The troubles also led to the creation of the Oklahoma Death Penalty Review Commission, a study group that in April 2017 recommended dozens of changes to the state’s criminal justice and execution system. Many have not been adopted, including a recommendation that there be an independent, third-party review of completed executions. On Wednesday, when asked about that proposal, Allbaugh responded, “Not necessary.”
Seventeen inmates are eligible for execution and have exhausted the appeal process. Forty-eight inmates are on death row.
“Instead of following the recommendations of the Oklahoma Death (Penalty) Review Commission, the attorney general and Department of Corrections took a different course by adopting this new method of execution,” Dale Baich, an attorney for 20 death row inmates in Oklahoma who have sued and are challenging the state’s execution protocols for lethal injection, said in an interview.
Referring to the nitrogen-gas method, Baich said, “Oklahoma is once again asking its citizens to trust its officials as they learn on the job through a new execution procedure and method.
“How can we trust Oklahoma to get this right when the state has the recent history that reveals a culture of carelessness and mistakes?”

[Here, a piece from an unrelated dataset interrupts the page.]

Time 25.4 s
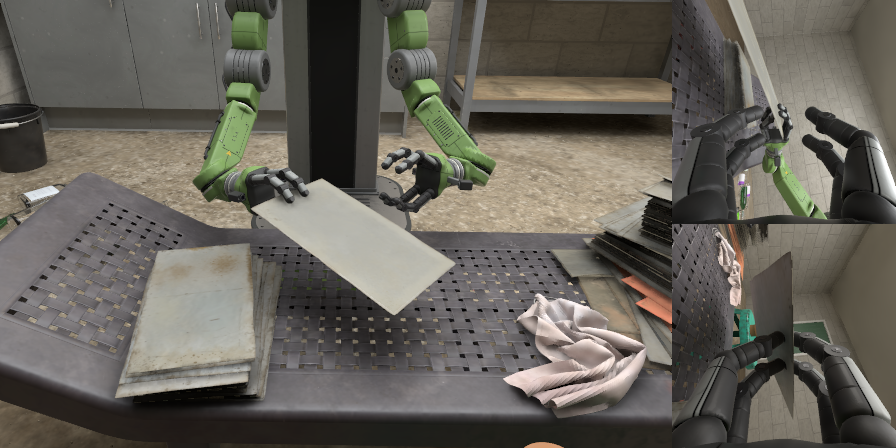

Nitrogen’s introduction as a potential execution method in Oklahoma isn’t a surprise. In 2015, Oklahoma legislators passed and Gov. Mary Fallin signed into law a bill that allows nitrogen hypoxia as an execution method.
In assisted suicides, nitrogen hypoxia ends life by reducing the oxygen that is breathed in, sometimes with a hood or other device placed over the head.
“Nitrogen hypoxia has been studied as a means of suicide and as it relates to pilots for decades and its benefits are it’s not a complicated medical procedure, nor does it require pharmaceuticals that might be restricted in supply,” said Michael Copeland, an assistant professor of criminology at East Central University in Ada who testified at a legislative hearing about the issue in September 2014.
Unknowns remain, given that state officials only recently began developing the protocols. For example, officials don’t know what equipment will be used, although Allbaugh said that a mask for delivering the gas would be developed.
Allbaugh said he has been on a “mad hunt” for drugs but came up empty after searches took him to potential sources overseas. In the end, it’s impossible to guarantee the chain of custody needed for the drugs, he said.
It will be months before any potential execution takes place. The lawsuit that death row inmates have filed has an agreement that the state will not seek an execution date until 150 days after providing information about changes to the protocol.
The 150-day period doesn’t start until the protocol is developed, which is expected to take at least 90 days.
Mississippi has a law allowing nitrogen to be used in executions if the lethal injection method is unconstitutional or unavailable, according to the Death Penalty Information Center. Alabama legislators are considering a bill on the issue this year.